The following quote is from the story "Fellow-Feeling" in R. K. Narayan's short story collection Malgudi Days (I've been reading it online, and this story is only 5 pages long). Emphasis added by me.
Rajam Iyer found a seat and made himself comfortable opposite a sallow, meek passenger, who suddenly removed his coat, folded it and placed it under his head and lay down, shrinking himself to the area he had occupied while he was sitting. With his knees drawn up almost to his chin, he rolled himself into a ball. Rajam Iyer threw at him an indulgent, compassionate look.
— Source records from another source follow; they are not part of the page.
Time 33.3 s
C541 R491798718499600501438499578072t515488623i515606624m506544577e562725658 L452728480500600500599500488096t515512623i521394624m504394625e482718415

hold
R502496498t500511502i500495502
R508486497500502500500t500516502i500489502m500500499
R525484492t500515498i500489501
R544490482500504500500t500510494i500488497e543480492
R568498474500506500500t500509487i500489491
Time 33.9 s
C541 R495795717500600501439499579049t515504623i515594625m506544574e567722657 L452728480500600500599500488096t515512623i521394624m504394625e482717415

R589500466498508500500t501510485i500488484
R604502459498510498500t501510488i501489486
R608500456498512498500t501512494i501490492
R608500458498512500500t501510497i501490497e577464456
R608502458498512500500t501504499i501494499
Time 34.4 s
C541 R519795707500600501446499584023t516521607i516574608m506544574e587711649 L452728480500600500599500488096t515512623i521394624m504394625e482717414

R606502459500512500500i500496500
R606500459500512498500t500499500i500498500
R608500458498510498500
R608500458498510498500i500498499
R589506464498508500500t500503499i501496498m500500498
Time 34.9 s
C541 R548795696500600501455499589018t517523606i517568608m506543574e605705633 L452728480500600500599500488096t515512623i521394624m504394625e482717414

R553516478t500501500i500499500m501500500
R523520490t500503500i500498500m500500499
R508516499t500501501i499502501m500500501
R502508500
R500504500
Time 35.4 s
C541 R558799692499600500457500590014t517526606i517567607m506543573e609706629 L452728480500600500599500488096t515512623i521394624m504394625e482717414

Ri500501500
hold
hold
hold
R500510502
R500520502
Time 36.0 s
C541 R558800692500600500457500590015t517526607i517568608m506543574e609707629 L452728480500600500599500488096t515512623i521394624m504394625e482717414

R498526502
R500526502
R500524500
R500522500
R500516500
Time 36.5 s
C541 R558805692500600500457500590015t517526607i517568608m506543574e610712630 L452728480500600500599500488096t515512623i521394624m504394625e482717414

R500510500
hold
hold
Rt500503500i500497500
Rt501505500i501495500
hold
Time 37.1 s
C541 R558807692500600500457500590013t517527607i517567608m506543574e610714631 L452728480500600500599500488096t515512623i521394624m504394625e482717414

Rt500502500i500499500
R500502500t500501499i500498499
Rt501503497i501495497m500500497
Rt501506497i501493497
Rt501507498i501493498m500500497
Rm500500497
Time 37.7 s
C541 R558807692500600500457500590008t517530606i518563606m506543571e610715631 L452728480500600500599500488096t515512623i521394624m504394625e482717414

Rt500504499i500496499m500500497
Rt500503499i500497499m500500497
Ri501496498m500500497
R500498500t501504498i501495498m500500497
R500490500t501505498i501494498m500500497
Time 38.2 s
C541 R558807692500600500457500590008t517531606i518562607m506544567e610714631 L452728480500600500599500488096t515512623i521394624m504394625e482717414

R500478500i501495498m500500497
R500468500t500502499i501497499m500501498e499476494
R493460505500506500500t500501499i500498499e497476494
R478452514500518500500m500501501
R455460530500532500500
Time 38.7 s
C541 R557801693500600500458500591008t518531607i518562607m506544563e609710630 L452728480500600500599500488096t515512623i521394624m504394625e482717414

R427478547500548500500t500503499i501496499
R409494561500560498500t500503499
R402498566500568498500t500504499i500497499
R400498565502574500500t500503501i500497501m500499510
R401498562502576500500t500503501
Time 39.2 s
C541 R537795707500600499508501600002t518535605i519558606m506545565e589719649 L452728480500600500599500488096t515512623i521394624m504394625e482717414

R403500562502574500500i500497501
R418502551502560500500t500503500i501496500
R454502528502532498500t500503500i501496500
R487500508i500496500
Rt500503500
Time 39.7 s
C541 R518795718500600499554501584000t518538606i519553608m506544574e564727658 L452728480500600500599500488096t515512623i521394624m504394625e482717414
He then fumbled for his glasses and pulled out of his pocket a small book, which set forth in clear Tamil the significance of the obscure Sandhi rites that every Brahmin worth the name performs thrice daily.
He was startled out of this pleasant languor by a series of growls coming from a passenger who had got in at Katpadi. The newcomer, looking for a seat, had been irritated by the spectacle of the meek passenger asleep and had enforced the law of the third-class. He then encroached on most of the meek passenger’s legitimate space and began to deliver home-truths which passed by easy stages from impudence to impertinence and finally to ribaldry.
- What is "the law of the third-class"? (The context is a crowded train named the Madras-Bangalore Express, between Katpadi and Jalarpet, and the story was published in 1943 and set certainly some time during the British rule in India.)
- What is meant by "home-truths" here? To me this term means true facts about oneself, often unwelcome but useful to know. In this case it seems to mean pointless insults against a stranger? It doesn't say who the newcomer is speaking to, but it seems he's just mindlessly insulting the meek passenger?